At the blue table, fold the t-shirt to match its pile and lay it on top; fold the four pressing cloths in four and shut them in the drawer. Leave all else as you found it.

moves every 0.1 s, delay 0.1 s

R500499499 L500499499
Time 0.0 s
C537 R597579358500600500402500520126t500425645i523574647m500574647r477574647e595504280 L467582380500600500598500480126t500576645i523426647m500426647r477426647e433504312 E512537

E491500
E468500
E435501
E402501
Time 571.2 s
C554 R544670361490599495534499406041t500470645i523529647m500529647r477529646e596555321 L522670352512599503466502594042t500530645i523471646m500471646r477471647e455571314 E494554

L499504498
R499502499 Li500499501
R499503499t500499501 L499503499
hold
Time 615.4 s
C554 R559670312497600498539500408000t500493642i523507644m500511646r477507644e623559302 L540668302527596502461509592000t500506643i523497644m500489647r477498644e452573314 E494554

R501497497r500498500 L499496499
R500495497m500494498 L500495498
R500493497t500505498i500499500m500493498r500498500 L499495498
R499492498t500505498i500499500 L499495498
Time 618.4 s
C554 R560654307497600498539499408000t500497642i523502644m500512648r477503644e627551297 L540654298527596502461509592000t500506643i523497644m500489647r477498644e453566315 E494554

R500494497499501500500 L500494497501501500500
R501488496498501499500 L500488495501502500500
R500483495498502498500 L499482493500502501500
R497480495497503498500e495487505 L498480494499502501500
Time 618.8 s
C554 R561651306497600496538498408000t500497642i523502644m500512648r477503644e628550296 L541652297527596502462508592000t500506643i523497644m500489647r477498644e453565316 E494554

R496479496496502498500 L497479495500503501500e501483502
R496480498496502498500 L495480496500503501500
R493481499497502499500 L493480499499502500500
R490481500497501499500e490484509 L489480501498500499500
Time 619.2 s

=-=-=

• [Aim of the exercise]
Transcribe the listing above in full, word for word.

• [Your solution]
At the blue table, fold the t-shirt to match its pile and lay it on top; fold the four pressing cloths in four and shut them in the drawer. Leave all else as you found it.

moves every 0.1 s, delay 0.1 s

R500499499 L500499499
Time 0.0 s
C537 R597579358500600500402500520126t500425645i523574647m500574647r477574647e595504280 L467582380500600500598500480126t500576645i523426647m500426647r477426647e433504312 E512537

E491500
E468500
E435501
E402501
Time 571.2 s
C554 R544670361490599495534499406041t500470645i523529647m500529647r477529646e596555321 L522670352512599503466502594042t500530645i523471646m500471646r477471647e455571314 E494554

L499504498
R499502499 Li500499501
R499503499t500499501 L499503499
hold
Time 615.4 s
C554 R559670312497600498539500408000t500493642i523507644m500511646r477507644e623559302 L540668302527596502461509592000t500506643i523497644m500489647r477498644e452573314 E494554

R501497497r500498500 L499496499
R500495497m500494498 L500495498
R500493497t500505498i500499500m500493498r500498500 L499495498
R499492498t500505498i500499500 L499495498
Time 618.4 s
C554 R560654307497600498539499408000t500497642i523502644m500512648r477503644e627551297 L540654298527596502461509592000t500506643i523497644m500489647r477498644e453566315 E494554

R500494497499501500500 L500494497501501500500
R501488496498501499500 L500488495501502500500
R500483495498502498500 L499482493500502501500
R497480495497503498500e495487505 L498480494499502501500
Time 618.8 s
C554 R561651306497600496538498408000t500497642i523502644m500512648r477503644e628550296 L541652297527596502462508592000t500506643i523497644m500489647r477498644e453565316 E494554

R496479496496502498500 L497479495500503501500e501483502
R496480498496502498500 L495480496500503501500
R493481499497502499500 L493480499499502500500
R490481500497501499500e490484509 L489480501498500499500
Time 619.2 s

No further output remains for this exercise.